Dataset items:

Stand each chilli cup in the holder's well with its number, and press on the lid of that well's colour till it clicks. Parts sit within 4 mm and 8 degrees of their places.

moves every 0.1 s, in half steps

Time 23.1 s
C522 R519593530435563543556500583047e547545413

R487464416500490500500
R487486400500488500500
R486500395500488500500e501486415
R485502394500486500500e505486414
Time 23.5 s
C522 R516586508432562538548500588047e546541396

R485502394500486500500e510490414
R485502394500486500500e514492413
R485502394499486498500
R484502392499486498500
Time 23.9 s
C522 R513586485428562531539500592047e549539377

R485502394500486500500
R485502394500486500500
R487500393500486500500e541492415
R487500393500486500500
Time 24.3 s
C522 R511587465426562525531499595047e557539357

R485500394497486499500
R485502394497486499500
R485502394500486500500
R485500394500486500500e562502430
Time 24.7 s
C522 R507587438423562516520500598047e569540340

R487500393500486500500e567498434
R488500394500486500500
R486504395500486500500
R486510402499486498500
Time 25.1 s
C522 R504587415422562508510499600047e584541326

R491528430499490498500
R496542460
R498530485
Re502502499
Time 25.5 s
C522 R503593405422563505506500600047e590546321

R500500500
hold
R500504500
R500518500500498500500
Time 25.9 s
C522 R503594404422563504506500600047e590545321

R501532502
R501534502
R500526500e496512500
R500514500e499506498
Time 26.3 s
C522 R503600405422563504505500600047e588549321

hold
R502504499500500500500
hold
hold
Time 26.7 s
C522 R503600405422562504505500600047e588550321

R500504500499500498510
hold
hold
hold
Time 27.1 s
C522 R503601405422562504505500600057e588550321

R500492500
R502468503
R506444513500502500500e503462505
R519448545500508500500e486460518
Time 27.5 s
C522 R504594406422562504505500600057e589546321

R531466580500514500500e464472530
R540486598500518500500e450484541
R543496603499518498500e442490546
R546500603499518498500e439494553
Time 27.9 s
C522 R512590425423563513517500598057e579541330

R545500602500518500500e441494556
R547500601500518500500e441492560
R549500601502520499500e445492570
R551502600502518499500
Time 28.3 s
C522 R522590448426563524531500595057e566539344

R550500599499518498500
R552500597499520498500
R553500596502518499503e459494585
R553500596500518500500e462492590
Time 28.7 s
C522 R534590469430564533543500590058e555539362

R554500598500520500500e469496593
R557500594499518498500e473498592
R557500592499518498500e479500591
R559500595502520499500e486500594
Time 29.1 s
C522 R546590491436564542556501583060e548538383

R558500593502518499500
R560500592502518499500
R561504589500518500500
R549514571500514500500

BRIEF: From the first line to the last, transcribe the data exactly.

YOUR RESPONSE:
Stand each chilli cup in the holder's well with its number, and press on the lid of that well's colour till it clicks. Parts sit within 4 mm and 8 degrees of their places.

moves every 0.1 s, in half steps

Time 23.1 s
C522 R519593530435563543556500583047e547545413

R487464416500490500500
R487486400500488500500
R486500395500488500500e501486415
R485502394500486500500e505486414
Time 23.5 s
C522 R516586508432562538548500588047e546541396

R485502394500486500500e510490414
R485502394500486500500e514492413
R485502394499486498500
R484502392499486498500
Time 23.9 s
C522 R513586485428562531539500592047e549539377

R485502394500486500500
R485502394500486500500
R487500393500486500500e541492415
R487500393500486500500
Time 24.3 s
C522 R511587465426562525531499595047e557539357

R485500394497486499500
R485502394497486499500
R485502394500486500500
R485500394500486500500e562502430
Time 24.7 s
C522 R507587438423562516520500598047e569540340

R487500393500486500500e567498434
R488500394500486500500
R486504395500486500500
R486510402499486498500
Time 25.1 s
C522 R504587415422562508510499600047e584541326

R491528430499490498500
R496542460
R498530485
Re502502499
Time 25.5 s
C522 R503593405422563505506500600047e590546321

R500500500
hold
R500504500
R500518500500498500500
Time 25.9 s
C522 R503594404422563504506500600047e590545321

R501532502
R501534502
R500526500e496512500
R500514500e499506498
Time 26.3 s
C522 R503600405422563504505500600047e588549321

hold
R502504499500500500500
hold
hold
Time 26.7 s
C522 R503600405422562504505500600047e588550321

R500504500499500498510
hold
hold
hold
Time 27.1 s
C522 R503601405422562504505500600057e588550321

R500492500
R502468503
R506444513500502500500e503462505
R519448545500508500500e486460518
Time 27.5 s
C522 R504594406422562504505500600057e589546321

R531466580500514500500e464472530
R540486598500518500500e450484541
R543496603499518498500e442490546
R546500603499518498500e439494553
Time 27.9 s
C522 R512590425423563513517500598057e579541330

R545500602500518500500e441494556
R547500601500518500500e441492560
R549500601502520499500e445492570
R551502600502518499500
Time 28.3 s
C522 R522590448426563524531500595057e566539344

R550500599499518498500
R552500597499520498500
R553500596502518499503e459494585
R553500596500518500500e462492590
Time 28.7 s
C522 R534590469430564533543500590058e555539362

R554500598500520500500e469496593
R557500594499518498500e473498592
R557500592499518498500e479500591
R559500595502520499500e486500594
Time 29.1 s
C522 R546590491436564542556501583060e548538383

R558500593502518499500
R560500592502518499500
R561504589500518500500
R549514571500514500500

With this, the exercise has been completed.